Now we have Margo Robbie who looks like a blonde hausfrau rather than the wild dark slip of a girl that was Cathy, (and at 35 she's too old looking IMO) a soundtrack from Hell and a Fifty Shades of Shagfest. I mean, this shouldn't be allowed. Half the magic of the original was the passion between Healthcliff and Cathy, the doomed love affair that never really was. I don't want to see Heathcliff's thrutching buttocks or Cathy's tits. I want my own imagination to run barefoot through the whole movie.
That bouquet looks like one of those cheap Temu nappy things you buy shaped as flowers.
Magica said
Feb 9 10:24 PM, 2026
Couldn't agree more.

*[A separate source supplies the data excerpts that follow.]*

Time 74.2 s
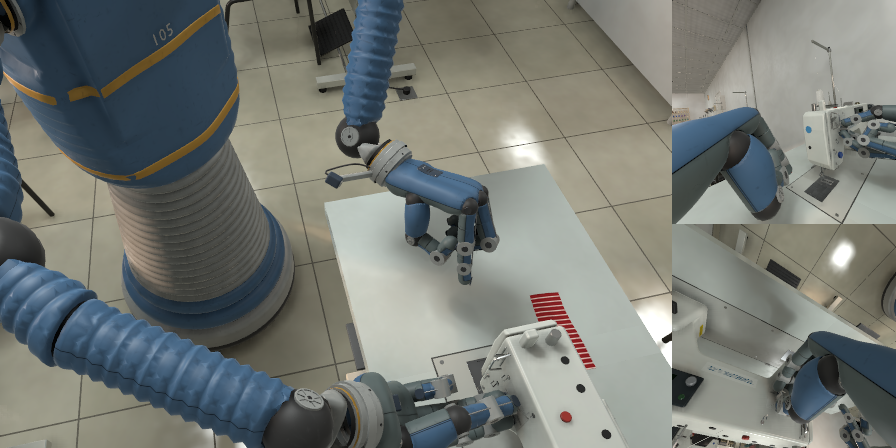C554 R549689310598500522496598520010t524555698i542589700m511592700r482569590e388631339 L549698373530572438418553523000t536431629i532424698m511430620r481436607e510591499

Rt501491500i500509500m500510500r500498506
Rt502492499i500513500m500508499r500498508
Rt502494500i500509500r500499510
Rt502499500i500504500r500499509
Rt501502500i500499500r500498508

Why do they keep messing with great films.
Yet another remake of the romantic classic Wuthering Heights. It's a book I've read several times, and each time it's a rich tapestry of mood, nuance, thwarted emotions, sexual tension and passionate unrequited love.
Now we have Margo Robbie who looks like a blonde hausfrau rather than the wild dark slip of a girl that was Cathy, (and at 35 she's too old looking IMO) a soundtrack from Hell and a Fifty Shades of Shagfest. I mean, this shouldn't be allowed. Half the magic of the original was the passion between Healthcliff and Cathy, the doomed love affair that never really was. I don't want to see Heathcliff's thrutching buttocks or Cathy's tits. I want my own imagination to run barefoot through the whole movie.
That bouquet looks like one of those cheap Temu nappy things you buy shaped as flowers.